As it turns out, the latest warning about “near-term headwinds” in the Chinese market comes from a company that’s so deeply interwoven into the fabric of the Chinese economy, even the hint of a sales slowdown should be enough to trigger anxieties about slowing global growth – even as its CEO tries to put a positive spin on things. And that company is: Alibaba.
According to a separate story published by WSJ Monday afternoon, as the ramp in equities spurred by Trump’s positive trade talk faded into the close, the president of the Chinese e-commerce giant reportedly said during a presentation at the National Retail Federation’s trade show in New York that he’s still confident in the long-term potential of the Chinese economy despite data showing a deepening slowdown.
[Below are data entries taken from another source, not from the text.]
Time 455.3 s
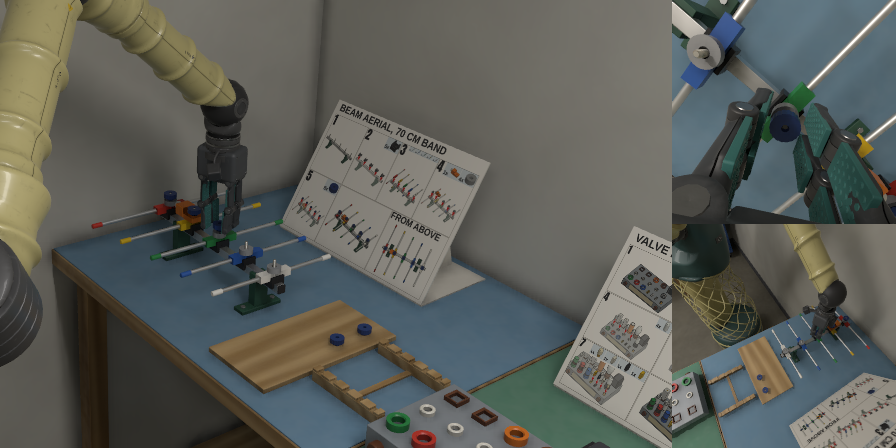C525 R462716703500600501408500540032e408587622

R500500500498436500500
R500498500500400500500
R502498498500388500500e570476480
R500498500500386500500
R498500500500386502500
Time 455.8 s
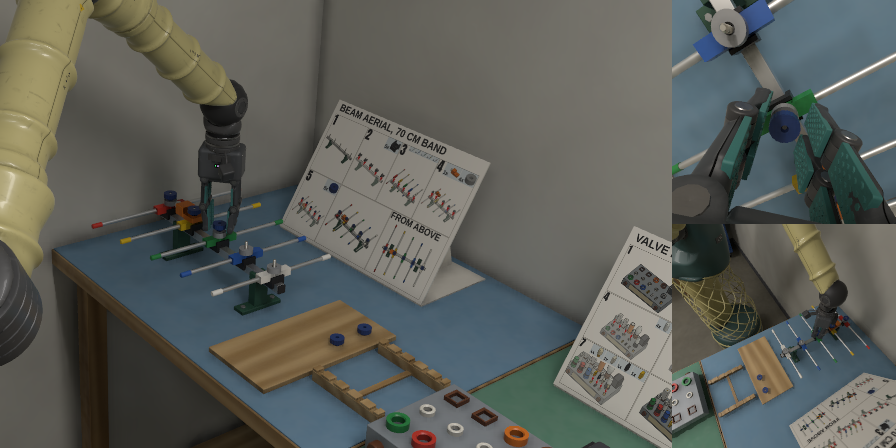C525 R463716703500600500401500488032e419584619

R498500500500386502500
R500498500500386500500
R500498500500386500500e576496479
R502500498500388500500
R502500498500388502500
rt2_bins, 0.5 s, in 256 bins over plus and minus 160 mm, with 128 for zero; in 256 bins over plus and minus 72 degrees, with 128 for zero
“This is a market that requires patience,” Alibaba President J. Michael Evans said in a presentation at the National Retail Federation’s annual trade show in New York on Monday. “But if you think about where the country is going in the long-term…The future I think looks very good, notwithstanding some troubling headwinds.”
As WSJ reminds us, Alibaba, whose Taobao and Tmall marketplaces are some of the most widely used e-commerce platforms by Chinese consumers and merchants, cut its full-year revenue forecast by 4% to 6% back in November over concerns about the slowing Chinese economy’s impact on sales growth, as well as the possibility that the burgeoning trade war could also hurt sales.
Alibaba President J. Michael Evans
Yes, China’s economy may be slowing – something that recently prompted the Communist Party to rethink its GDP growth projections – but it’s still growing much more quickly than its developed rivals in the West (economists expect the US economy expanded by an annualized rate of 2.5% during Q4, while China notched yoy growth of 6.5% during Q3). Over the next decade, China will likely surpass the US to become the world’s largest economy.
Unfortunately, that won’t do much to assuage the fears of equity investors who are growing increasingly anxious about the prospects for a recession in the near-to-medium term.
Still, over the next 10 years, China will probably become the largest economy in the world, Mr. Evans said, with consumption as a percentage of gross domestic product accounting for the biggest piece.
“China is the largest consumer market in the world, and the things that they want to buy are for the most part not produced in China,” Mr. Evans said. Alibaba has tens thousands of brands, including many from the U.S., that sell products directly to Chinese consumers.
That market is expected to grow as Chinese consumers gain wealth.
“There are 300 million today that are in the middle class,” he said. Over the next five years, “another 300 million to 400 million people will move into the middle class, and it will not be a market that most small businesses and retailers can afford to ignore…If you’re a retailer, it’s a great market for the future, but it will take time.”
A surprising 4.4% drop in exports during Q4 suggests that China’s stage-managed transition from an industrial, export-driven powerhouse to a more service-centric, consumption-dependent economy is in part responsible for the slowdown. And though China has imposed more tax cuts and monetary stimulus to try and fight the slowdown to reach its goal of doubling its GDP during the decade ending in 2020, investors are beginning to doubt whether the Chinese haven’t already exhausted these policy measures.
But with the trade war still in a state of suspension, and anxieties about growth at a fever pitch after last year’s abysmal equity market returns, analysts will be scanning every earnings report for signs that more bad news might be coming from the Middle Kingdom.